I happened to go through reduction of order in my differential equations tutorial: http://www.mathhelpforum.com/math-he...tml#post145671

Given that $y_1(x)$ is a solution, I state that the second solution is

$\displaystyle y_2=\left[\int\left(\frac{e^{-\int P(x)\,dx}}{y_1^2(x)}\right)\,dx\right]y_1(x)$

where in our case, $P(x)=\dfrac{2(2x-1)}{x(4x-1)}=\dfrac{2}{x}-\dfrac{4}{4x-1}$ and $y_1(x)=\dfrac{1}{x}$ .

I leave it for you to verify that $y_2(x)=2x-1$ .

I hope this helps (in addition to the other responses you have received) !!!

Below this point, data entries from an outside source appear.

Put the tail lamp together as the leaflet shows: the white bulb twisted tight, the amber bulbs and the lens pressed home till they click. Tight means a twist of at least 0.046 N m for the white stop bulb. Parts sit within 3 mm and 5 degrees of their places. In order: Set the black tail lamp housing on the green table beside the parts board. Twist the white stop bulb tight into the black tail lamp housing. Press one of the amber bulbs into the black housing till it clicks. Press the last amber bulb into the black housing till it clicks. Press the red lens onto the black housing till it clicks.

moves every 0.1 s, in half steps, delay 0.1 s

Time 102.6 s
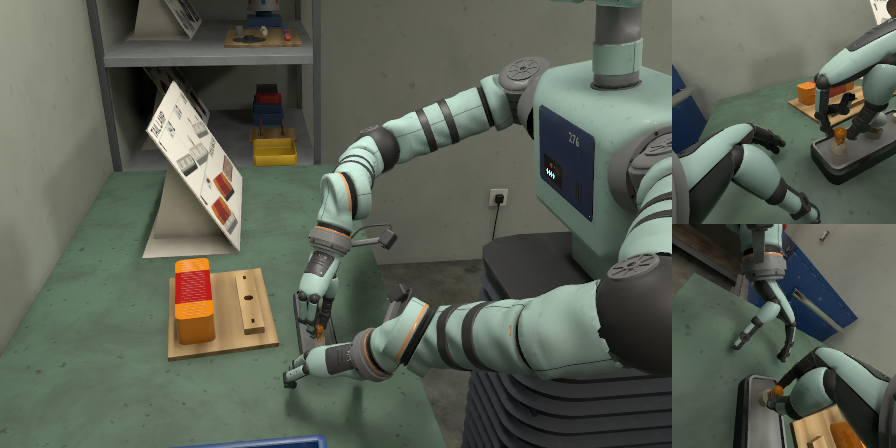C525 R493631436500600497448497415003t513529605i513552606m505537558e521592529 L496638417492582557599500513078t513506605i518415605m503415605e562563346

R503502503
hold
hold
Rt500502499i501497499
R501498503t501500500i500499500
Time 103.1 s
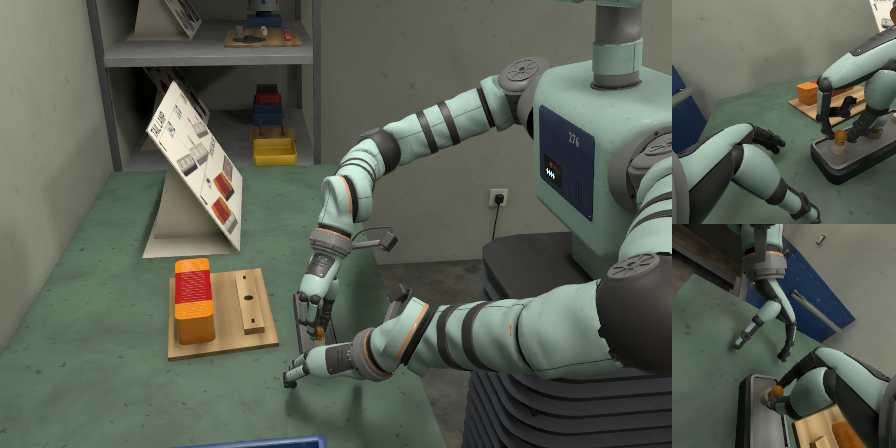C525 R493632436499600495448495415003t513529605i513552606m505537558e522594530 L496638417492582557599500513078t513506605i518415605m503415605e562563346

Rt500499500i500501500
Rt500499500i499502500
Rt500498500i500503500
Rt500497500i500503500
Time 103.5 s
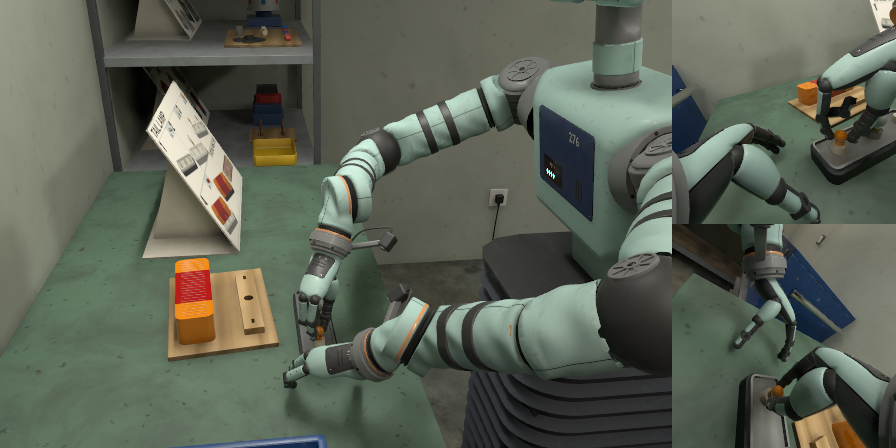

Can that formula be used for every type DE? Thanks

**Chris L T521** · March 9th 2011, 04:21 PM

Originally Posted by poirot

Can that formula be used for every type DE? Thanks

This formula only works for second order DEs of the type $y^{\prime\prime}+P(x)y^{\prime} + Q(x) y = 0$ . Furthermore, reduction of order only applies to second order ODEs; see: Reduction of order - Wikipedia, the free encyclopedia.

I hope this helps!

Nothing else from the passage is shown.